Category Archives: BLOG

The essence of being

Moving Back Again

Moving Back Again

And once again I sit
Another last time to contemplate,
The kitchen’s almost bare
The living room hollow echoes
As the kids watch something to distraction.
A cool draught saunters in for a second
Hand in hand with the sounds of the city
And then back to the inside
The plughole gurgling at a deeper depth
Threatening the surface
The tap hasn’t dripped for some minutes
Somewhere an awful song sung in Hungarian
If the original is any better I cannot tell
I’m just not in the mood.
Plastic crackles, the reality where a fireplace would feature
But let’s return from twee
My geansaí grey but I’m not a Yeatsian fisherman.
I sit here a moment in a kitchen that will fade
Realising and those moments in blend almost already gone.

©The Hairy Teacher, March, 2018

Egri ídős emberek

A little spot away across the bridge
from where the night before
the party came on loud.
Set merged within the outside table seats,
and a couple to the right – a ripe old age.
When finally they arise and walk away
their every limp and sway a matted mated edge
A testament to a bond grown aged yet strong
as they fade with time’s embrace into my past.

©The Hairy Teacher, March, 2018

Love Once More

Love Once More

That far flung dalliance with Destiny
Forever fettered by my idea of beauty
Instead searching as I do the memories
Trawling all the bars, as Stu said,
All the vacant corners of the heart
Where ridicule and sentiment abide
Torn close because the distance threatens
To ensue a truth as well as any falsehood too
The latter factored in beyond my conscious mind
The former as much as always a surprise.
“And yet your talk of women only…”
Tis true
And this because the void therein was once defined
Inside the mind
Inside the soul
Of youth and sorrow
Inside the pain that brought no pity, and so
I rose a desecrated entity by my own hand
And with the lip and glisten
Kiss and touch
And doubt and anger
Only fear
And with the fear I straddled beauty on a dockside
And somewhere in a moment I found Life where breath no longer reigned
I found shape in a distortion of the romance in which I had failed…
And it is now the very essence of my being.

©The Hairy Teacher, March, 2018

Down a Dream Drunken

Down a Dream Drunken

A new path laden with old shadows
Still directing towards the land you dream to go
But it’s different.

The steps of strangers daggered
The footfalls decorated
And yet it’s the swagger, that damn’d swagger
That throws you off this time.

Was it this, that stride interrupted,
Was it?
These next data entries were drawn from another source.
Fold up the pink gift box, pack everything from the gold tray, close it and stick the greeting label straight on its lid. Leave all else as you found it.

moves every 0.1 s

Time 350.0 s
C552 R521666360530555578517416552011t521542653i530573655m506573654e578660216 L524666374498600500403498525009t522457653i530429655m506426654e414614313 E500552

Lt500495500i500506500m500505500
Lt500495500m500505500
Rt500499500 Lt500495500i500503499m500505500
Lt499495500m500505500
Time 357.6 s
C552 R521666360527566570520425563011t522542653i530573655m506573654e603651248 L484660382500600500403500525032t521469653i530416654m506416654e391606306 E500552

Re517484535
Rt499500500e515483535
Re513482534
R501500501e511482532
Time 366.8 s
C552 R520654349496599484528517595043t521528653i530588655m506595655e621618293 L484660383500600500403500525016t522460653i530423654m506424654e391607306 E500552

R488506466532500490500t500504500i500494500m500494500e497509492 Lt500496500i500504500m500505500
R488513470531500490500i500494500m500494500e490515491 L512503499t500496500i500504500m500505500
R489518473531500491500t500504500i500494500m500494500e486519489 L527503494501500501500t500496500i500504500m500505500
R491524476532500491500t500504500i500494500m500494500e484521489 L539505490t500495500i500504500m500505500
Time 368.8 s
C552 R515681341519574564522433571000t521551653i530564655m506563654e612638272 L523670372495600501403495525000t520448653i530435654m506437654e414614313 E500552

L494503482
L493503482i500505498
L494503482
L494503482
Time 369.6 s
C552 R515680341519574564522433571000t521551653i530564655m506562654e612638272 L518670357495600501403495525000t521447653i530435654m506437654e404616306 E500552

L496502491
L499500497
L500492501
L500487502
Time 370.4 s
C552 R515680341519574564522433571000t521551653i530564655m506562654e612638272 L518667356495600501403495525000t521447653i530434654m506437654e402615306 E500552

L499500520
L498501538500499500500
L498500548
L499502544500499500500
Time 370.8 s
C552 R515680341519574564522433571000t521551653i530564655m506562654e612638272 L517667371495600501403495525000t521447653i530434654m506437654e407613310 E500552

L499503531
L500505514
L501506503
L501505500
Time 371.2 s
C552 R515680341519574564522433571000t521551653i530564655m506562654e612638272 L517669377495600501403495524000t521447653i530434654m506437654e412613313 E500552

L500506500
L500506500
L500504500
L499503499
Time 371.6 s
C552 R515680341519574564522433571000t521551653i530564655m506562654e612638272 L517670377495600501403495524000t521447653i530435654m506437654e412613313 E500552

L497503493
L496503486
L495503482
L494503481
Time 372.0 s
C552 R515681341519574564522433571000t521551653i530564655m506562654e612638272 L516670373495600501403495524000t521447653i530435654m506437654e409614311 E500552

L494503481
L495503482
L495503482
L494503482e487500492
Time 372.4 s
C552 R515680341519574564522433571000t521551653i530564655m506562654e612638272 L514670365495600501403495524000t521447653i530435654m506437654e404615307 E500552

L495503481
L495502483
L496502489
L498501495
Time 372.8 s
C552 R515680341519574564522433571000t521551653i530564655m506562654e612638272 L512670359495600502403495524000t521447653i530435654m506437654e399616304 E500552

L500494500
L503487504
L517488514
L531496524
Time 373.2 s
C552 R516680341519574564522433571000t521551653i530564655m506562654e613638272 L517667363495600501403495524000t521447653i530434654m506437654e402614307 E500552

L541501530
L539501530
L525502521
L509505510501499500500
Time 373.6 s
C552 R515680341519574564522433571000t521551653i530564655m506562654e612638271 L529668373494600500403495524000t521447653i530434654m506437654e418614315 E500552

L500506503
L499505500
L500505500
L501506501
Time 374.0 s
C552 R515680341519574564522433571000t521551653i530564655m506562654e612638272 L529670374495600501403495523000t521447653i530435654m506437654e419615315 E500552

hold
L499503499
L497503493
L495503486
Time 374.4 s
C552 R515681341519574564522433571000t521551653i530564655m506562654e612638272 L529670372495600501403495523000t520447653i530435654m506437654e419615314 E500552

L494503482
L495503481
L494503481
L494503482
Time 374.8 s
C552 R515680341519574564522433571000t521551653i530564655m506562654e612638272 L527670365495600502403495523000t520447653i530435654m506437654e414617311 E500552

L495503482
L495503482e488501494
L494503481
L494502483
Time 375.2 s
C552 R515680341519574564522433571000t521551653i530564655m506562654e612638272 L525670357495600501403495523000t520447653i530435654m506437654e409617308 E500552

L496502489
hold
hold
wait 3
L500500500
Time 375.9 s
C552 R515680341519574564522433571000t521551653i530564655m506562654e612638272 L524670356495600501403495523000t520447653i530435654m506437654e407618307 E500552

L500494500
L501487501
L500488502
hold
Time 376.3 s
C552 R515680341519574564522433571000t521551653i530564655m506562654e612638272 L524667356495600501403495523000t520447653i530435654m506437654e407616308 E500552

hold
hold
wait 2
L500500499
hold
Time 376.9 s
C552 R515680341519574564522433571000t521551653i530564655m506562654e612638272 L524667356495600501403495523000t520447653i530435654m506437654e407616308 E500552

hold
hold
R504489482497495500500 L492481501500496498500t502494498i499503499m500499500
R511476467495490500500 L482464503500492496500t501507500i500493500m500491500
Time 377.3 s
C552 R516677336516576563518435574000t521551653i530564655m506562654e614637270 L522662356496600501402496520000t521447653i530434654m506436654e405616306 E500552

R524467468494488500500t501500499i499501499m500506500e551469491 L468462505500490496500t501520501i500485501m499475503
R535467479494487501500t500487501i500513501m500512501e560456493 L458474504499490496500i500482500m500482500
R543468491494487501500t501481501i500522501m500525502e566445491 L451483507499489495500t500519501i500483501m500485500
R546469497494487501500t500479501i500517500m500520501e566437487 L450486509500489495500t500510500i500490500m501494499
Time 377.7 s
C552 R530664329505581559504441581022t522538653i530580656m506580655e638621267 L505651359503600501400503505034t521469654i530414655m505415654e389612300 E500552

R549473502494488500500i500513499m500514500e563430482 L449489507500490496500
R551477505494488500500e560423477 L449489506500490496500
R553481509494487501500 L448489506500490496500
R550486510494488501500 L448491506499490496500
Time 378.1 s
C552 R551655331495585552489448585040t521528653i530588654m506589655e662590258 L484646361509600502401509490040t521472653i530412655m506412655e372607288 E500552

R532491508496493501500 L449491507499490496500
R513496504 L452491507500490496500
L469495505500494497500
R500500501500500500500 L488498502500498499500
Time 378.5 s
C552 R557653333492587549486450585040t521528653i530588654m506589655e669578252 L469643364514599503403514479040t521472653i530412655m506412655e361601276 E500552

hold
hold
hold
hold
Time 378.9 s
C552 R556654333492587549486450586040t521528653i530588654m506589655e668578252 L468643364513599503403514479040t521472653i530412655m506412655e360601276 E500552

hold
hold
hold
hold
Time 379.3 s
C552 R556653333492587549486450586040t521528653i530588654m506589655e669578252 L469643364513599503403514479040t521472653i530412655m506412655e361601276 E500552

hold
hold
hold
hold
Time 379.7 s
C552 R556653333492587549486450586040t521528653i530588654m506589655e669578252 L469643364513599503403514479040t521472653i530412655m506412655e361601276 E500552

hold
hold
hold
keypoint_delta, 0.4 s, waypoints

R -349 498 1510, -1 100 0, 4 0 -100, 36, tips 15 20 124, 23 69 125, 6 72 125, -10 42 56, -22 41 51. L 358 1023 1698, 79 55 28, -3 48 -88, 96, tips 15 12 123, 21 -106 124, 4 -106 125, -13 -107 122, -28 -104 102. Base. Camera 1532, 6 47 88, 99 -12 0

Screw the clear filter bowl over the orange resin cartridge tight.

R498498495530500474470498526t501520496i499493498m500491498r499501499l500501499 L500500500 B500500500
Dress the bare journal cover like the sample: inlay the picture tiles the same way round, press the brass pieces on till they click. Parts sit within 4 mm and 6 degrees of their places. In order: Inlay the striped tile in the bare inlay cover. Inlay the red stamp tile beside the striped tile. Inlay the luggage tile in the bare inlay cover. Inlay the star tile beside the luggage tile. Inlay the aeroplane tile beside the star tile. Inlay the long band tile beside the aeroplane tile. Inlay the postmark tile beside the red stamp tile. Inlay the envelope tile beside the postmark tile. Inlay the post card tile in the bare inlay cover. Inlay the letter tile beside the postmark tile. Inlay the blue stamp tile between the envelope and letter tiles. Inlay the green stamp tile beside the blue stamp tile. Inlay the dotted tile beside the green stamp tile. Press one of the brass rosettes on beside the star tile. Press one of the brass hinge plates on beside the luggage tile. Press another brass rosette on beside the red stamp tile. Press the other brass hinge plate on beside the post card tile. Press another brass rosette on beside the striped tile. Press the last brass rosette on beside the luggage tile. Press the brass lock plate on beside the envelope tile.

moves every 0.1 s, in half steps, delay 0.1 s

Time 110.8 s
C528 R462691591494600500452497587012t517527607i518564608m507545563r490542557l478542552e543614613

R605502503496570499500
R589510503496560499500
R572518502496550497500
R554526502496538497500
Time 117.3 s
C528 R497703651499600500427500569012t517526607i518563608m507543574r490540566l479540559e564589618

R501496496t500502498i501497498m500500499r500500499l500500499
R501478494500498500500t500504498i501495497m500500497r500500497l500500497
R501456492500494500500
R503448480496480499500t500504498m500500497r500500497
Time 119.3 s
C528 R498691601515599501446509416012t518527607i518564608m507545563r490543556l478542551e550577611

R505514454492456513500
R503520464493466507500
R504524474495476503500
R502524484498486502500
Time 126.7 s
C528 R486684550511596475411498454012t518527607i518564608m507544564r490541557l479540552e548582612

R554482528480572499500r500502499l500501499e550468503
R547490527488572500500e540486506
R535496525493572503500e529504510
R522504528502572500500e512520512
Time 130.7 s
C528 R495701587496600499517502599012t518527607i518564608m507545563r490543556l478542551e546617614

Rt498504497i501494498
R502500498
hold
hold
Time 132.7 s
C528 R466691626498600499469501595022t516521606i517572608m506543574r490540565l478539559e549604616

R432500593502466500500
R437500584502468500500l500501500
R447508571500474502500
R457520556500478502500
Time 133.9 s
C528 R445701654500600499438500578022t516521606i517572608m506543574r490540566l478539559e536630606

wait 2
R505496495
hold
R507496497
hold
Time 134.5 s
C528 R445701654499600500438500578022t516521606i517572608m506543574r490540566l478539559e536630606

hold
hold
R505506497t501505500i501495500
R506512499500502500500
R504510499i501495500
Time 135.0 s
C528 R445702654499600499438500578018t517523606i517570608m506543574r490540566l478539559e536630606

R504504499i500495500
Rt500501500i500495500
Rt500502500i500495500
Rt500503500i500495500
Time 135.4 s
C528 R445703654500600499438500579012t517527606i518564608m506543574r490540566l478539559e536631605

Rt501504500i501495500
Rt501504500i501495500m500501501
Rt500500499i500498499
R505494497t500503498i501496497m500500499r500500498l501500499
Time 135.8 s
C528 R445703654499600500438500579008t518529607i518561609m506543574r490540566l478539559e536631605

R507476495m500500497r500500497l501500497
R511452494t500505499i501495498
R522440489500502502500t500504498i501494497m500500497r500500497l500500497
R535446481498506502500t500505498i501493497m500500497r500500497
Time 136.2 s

That the dawn bellowed forth its silence in?

Was it this or another vague Dominion
That spelt truth and yet imposing, gently
Deceived you into :
Being a downfall still a dream but essentially All reality?

Vásárhelyi Halász: A painting in a metro

Vásárhelyi Halász: A painting in a metro

The boatman laying up his boat to tar
The willow’s tail threaded through the swallow’s
Held high, suspended
The work is underway.
The shore beckons as all shores do to those who know them,
Grew up by them,
Embracing tenderly.
The duck within the grass, behind the tree
Tries reaching-
Trying to bend your will
But you don’t let it.
To the waters and the wild
Being drawn once more
A destiny beheld
If you will let it.

Hollow

Hollow

The darkness casts long its net tonight
The Beaver on its heels not yet fully alive
In the bite drop temperature inclining still
A notion breathes life and breeding beats.
The green sold out to cyclic adds its flourish of orange then red
And stepping tip tap to the black then white
The progress towards wherever is a destination
Spelt celestial in the flight taken path across THE satellite
While other routes marked for what is planned
A momentary passage and yet the one of man.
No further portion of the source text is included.